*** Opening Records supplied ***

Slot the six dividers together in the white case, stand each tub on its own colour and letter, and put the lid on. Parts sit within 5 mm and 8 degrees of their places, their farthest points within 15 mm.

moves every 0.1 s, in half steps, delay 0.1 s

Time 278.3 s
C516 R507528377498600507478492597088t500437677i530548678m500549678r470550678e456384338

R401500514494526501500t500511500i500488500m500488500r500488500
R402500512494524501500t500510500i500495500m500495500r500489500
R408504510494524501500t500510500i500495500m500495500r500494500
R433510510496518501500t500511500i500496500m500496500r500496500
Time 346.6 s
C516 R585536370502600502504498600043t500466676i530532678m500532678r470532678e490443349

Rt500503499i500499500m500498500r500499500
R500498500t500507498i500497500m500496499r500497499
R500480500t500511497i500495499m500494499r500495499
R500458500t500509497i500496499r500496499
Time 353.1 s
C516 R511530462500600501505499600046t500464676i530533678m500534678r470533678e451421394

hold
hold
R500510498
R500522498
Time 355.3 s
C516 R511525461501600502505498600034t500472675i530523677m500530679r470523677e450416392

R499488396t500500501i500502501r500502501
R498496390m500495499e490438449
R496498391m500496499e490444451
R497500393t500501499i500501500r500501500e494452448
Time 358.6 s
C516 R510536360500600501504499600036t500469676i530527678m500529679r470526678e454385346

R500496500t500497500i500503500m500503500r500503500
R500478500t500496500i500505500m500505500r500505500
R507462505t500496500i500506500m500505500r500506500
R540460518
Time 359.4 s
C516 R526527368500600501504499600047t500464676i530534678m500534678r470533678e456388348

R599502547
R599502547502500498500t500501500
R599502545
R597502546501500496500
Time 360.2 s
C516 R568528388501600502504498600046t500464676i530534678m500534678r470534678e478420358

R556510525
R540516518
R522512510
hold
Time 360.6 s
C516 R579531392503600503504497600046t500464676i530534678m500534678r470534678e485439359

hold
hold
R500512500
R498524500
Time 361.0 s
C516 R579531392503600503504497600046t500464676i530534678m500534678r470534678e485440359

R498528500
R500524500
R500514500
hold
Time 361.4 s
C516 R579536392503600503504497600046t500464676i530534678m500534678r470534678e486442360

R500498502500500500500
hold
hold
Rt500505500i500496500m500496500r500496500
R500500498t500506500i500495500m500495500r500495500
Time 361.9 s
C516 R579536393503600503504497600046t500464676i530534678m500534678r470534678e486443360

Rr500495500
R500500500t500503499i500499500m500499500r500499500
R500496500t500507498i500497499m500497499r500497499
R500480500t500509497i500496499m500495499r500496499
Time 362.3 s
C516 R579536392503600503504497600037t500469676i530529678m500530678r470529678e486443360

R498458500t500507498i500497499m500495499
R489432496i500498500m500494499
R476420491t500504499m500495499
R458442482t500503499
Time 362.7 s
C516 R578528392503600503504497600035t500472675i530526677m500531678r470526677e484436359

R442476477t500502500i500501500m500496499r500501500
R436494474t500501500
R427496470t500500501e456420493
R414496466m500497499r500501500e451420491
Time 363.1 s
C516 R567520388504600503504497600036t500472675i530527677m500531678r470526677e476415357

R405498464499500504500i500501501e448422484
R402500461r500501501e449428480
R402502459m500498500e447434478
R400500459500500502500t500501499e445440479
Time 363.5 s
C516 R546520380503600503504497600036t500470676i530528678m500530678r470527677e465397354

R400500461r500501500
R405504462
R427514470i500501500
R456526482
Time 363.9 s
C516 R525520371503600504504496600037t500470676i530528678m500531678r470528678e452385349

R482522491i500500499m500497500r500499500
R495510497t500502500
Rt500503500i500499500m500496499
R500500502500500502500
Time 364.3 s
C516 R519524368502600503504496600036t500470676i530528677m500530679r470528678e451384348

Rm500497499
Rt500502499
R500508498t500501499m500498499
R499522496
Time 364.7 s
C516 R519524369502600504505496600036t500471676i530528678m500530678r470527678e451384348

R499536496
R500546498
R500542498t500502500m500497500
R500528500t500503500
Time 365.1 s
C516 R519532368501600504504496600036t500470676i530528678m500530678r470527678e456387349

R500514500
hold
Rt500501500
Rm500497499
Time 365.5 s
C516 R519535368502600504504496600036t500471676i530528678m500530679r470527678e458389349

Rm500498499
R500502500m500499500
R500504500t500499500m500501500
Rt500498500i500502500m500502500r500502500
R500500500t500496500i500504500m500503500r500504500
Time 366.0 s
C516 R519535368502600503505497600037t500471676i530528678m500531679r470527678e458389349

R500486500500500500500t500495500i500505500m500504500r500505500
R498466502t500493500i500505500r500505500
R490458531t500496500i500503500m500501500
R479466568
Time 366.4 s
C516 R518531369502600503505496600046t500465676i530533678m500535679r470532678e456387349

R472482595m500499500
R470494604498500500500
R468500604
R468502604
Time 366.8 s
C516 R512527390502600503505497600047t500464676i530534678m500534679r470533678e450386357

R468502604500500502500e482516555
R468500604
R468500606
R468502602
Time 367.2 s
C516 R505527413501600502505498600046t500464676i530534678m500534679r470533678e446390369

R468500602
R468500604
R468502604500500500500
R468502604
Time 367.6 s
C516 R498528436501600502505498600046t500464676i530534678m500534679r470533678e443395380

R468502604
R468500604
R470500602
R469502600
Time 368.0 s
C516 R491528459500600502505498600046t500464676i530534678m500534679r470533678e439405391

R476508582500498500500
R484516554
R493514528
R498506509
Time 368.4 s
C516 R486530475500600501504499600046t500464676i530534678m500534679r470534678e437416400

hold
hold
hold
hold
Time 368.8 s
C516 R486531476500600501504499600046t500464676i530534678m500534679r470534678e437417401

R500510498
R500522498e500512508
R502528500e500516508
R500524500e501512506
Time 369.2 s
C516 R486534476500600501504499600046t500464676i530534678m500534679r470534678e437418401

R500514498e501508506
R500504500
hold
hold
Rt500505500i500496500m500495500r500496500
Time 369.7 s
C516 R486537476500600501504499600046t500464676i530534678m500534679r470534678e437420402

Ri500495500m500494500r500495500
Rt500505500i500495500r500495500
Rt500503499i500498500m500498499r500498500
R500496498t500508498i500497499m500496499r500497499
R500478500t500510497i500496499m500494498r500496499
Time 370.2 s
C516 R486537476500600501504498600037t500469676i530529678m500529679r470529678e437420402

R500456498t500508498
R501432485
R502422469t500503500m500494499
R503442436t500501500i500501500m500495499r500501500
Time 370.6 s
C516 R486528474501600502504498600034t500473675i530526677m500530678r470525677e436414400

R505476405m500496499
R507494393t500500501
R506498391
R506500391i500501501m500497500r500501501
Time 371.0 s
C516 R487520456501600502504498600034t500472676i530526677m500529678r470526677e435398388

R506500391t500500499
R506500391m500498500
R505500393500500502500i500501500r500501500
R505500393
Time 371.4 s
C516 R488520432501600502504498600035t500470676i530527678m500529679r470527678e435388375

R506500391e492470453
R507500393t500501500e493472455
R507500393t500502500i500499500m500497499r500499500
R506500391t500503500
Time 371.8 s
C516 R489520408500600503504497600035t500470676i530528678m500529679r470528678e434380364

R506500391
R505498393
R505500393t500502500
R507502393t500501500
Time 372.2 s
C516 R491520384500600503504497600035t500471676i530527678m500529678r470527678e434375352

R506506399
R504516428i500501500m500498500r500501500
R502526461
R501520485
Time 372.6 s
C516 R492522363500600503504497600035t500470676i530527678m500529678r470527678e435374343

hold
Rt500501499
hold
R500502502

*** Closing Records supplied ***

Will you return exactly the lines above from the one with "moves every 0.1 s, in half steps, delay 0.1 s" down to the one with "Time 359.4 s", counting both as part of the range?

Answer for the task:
moves every 0.1 s, in half steps, delay 0.1 s

Time 278.3 s
C516 R507528377498600507478492597088t500437677i530548678m500549678r470550678e456384338

R401500514494526501500t500511500i500488500m500488500r500488500
R402500512494524501500t500510500i500495500m500495500r500489500
R408504510494524501500t500510500i500495500m500495500r500494500
R433510510496518501500t500511500i500496500m500496500r500496500
Time 346.6 s
C516 R585536370502600502504498600043t500466676i530532678m500532678r470532678e490443349

Rt500503499i500499500m500498500r500499500
R500498500t500507498i500497500m500496499r500497499
R500480500t500511497i500495499m500494499r500495499
R500458500t500509497i500496499r500496499
Time 353.1 s
C516 R511530462500600501505499600046t500464676i530533678m500534678r470533678e451421394

hold
hold
R500510498
R500522498
Time 355.3 s
C516 R511525461501600502505498600034t500472675i530523677m500530679r470523677e450416392

R499488396t500500501i500502501r500502501
R498496390m500495499e490438449
R496498391m500496499e490444451
R497500393t500501499i500501500r500501500e494452448
Time 358.6 s
C516 R510536360500600501504499600036t500469676i530527678m500529679r470526678e454385346

R500496500t500497500i500503500m500503500r500503500
R500478500t500496500i500505500m500505500r500505500
R507462505t500496500i500506500m500505500r500506500
R540460518
Time 359.4 s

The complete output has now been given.